Determination of concentration
Copper sulfate consists of only a quarter of pure copper, which is the most important element in the process of water purification. Copper sulfate dosage is based on the portion of pure copper in solution needed to clear parasites, including Cryptocaryon and Amyloodinium. The concentration of Cu2+ ions should be about 0.15-0.20 mg/l.
To determine the required amount of copper sulfate (in grams) for a given volume of water, you can use the following formulas:
Volume of water in liters × required concentration of pure copper (mg/l) × 0.00392 = required mass of copper sulfate (grams).
Example: 1000 liter system required free copper concentration: 0.20 mg/l
According to the above formula: 1000 l × 0.20 mg/l × 0.00392 = 0.784 g copper sulfate.
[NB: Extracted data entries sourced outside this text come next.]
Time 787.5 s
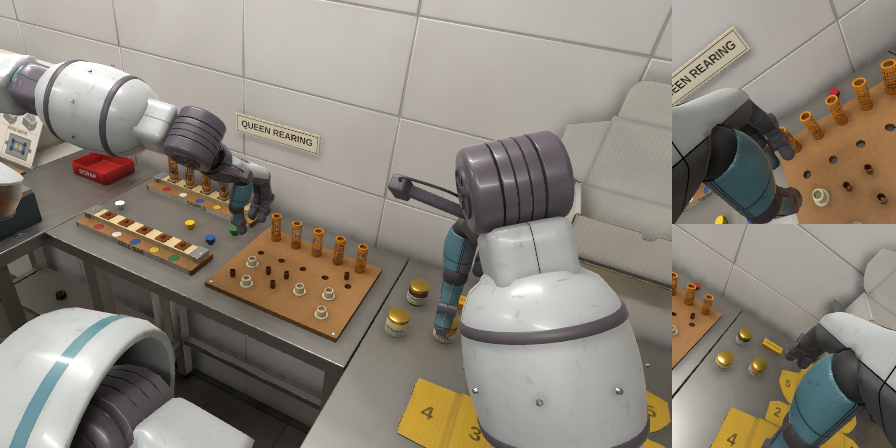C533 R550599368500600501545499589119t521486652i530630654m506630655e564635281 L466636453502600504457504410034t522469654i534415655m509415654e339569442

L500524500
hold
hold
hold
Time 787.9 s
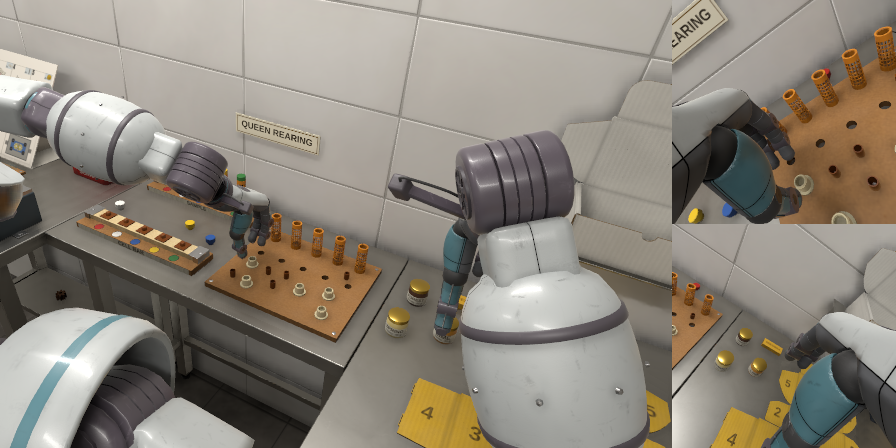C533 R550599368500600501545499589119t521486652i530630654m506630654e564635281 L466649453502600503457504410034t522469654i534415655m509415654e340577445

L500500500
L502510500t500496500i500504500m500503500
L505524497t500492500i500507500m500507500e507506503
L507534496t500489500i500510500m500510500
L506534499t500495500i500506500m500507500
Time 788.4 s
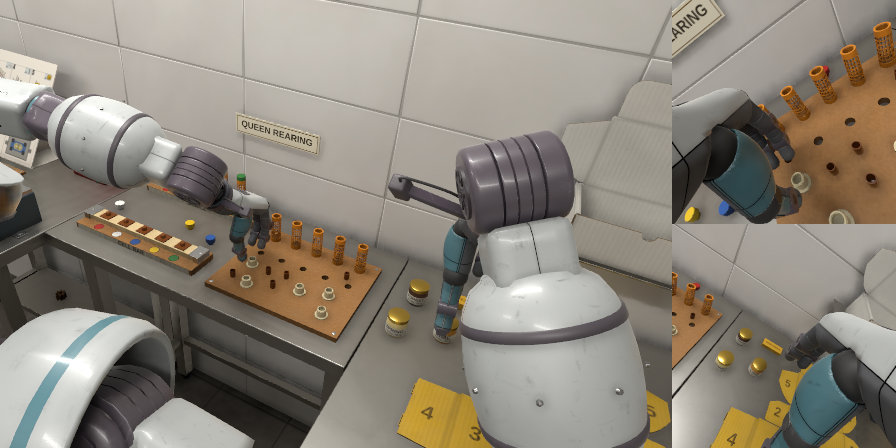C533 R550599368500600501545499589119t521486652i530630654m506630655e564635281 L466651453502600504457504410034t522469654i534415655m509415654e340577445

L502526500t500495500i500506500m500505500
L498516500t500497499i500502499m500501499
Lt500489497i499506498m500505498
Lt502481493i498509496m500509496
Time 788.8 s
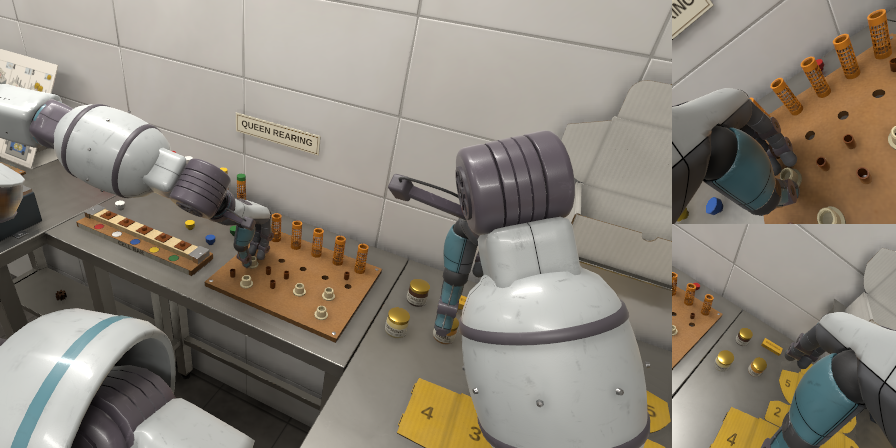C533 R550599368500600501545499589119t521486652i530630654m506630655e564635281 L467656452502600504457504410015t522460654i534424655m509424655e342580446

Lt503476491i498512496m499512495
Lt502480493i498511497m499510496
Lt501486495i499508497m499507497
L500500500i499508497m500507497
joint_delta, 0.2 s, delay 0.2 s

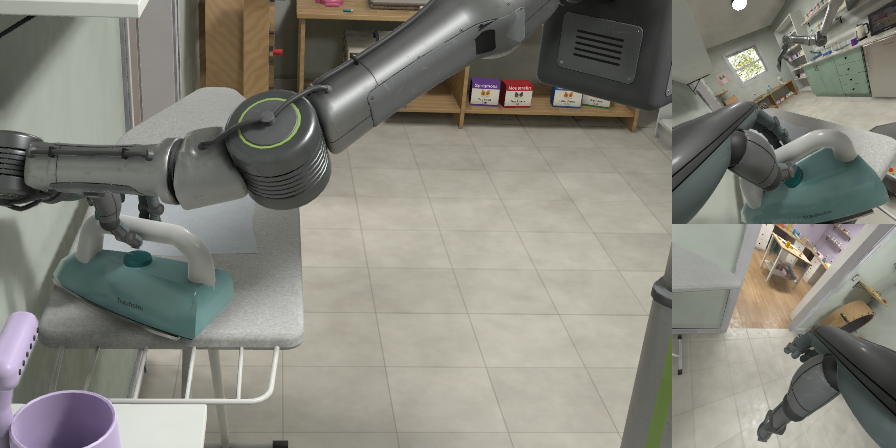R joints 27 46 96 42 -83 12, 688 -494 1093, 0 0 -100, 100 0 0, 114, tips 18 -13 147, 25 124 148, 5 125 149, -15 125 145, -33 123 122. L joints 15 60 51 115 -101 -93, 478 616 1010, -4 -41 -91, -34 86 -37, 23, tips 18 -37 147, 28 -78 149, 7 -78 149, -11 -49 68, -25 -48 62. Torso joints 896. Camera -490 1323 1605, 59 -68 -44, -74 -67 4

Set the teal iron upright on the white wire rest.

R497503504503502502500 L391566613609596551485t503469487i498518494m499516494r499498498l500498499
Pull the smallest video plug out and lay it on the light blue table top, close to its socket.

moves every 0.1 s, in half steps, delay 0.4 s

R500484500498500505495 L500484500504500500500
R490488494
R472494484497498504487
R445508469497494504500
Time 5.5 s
When using metal in higher concentrations, follow the manufacturer's instructions.
Removing copper from water
Activated carbon does an excellent job of purifying water from Cu2+ ions. One way to remove this element is to place a separate filtration unit containing fresh activated carbon at the rate of 170 grams per 57 liters of water. As soon as the water goes through a full filtration cycle, it is necessary to measure the metal concentration. If chelated copper compounds were present in the water, then it must be completely replaced. Dolomite can be used as a cleaner, but it will also need to be removed. If measurements continue to show high levels of pure copper, a complete water change may still be necessary. The level of concentration must be measured both during the process of its removal and within several weeks after its completion, since the copper accumulated in the decorations and soil is released gradually.